Maloney sighed. He couldn’t understand why Justin was looking so worried. Everything was going fine. According to plan. He saw the black looks the jury was giving him, but he wasn’t worried. Why, as soon as they found out what had actually happened, they’d be all for him. Justin Marks seemed to be sweating.

He came back to the table and whispered to Bill, “How about temporary insanity?”

“I guess it’s okay if you like that sort of thing.”

“No. I mean as a plea!”

Maloney stared at him. “Justy, old boy. Are you nuts? All we have to do is tell the truth.”

Justin Marks rubbed his mustache with his knuckle and made a small bleating sound that acquired him a black look from the judge.

Amery Heater built his case up very cleverly and very thoroughly. In fact, the jury had Bill Maloney so definitely electrocuted that they were beginning to give him sad looks — full of pity.

It took Amery Heater two days to complete his case. When it was done, it was a solid and shining structure, every discrepancy explained — everything pinned down. Motive. Opportunity. Everything.

On the morning of the third day, the court was tense with expectancy. The defence was about to present its case. No one know what the case was, except, of course, Bill Maloney, Justin Marks, and the unworldly red-head who called herself Rejapachalandakeena. Bill called her Keena. She hadn’t appeared in court.

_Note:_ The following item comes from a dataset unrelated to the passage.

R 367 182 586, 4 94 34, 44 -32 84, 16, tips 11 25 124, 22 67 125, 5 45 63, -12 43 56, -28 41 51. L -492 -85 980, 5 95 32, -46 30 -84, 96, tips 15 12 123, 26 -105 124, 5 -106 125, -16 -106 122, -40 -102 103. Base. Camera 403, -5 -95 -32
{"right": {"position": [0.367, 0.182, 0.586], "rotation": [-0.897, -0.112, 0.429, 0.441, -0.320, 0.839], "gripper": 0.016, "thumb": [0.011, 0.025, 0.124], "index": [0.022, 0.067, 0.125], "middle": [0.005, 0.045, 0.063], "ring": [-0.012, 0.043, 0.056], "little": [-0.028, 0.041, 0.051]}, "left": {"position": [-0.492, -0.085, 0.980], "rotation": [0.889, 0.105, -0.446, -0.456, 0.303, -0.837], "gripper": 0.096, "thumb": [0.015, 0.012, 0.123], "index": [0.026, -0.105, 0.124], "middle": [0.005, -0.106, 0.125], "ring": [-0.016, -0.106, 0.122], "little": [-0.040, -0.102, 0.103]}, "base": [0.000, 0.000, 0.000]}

Justin Marks stood up and said to the hushed court, “Your Honor. Rather than summarize my defence at this point, I would like to put William Maloney on the stand first and let him tell the story in his own words.”

The court buzzed. Putting Maloney on the stand would give Amery Heater a chance to cross-examine. Heater would rip Maloney to tiny shreds. The audience licked its collective chops.

“Your name?”

“William Maloney, 12 Braydon Road.”

“And your occupation?”

“Tinkering. Research, if you want a fancy name.”

“Where do you get your income?”

“I’ve got a few gimmicks patented. The royalties come in.”

“Please tell the court all you know about this crime of which you are accused. Start at the beginning, please.”

Bill Maloney shoved the blonde hair back off his forehead with a square, mechanic’s hand and smiled cheerfully at the jury. Some of them, before they realized it, had smiled back. They felt the smiles on their lips and sobered instantly. It wasn’t good form to smile at a vicious murderer.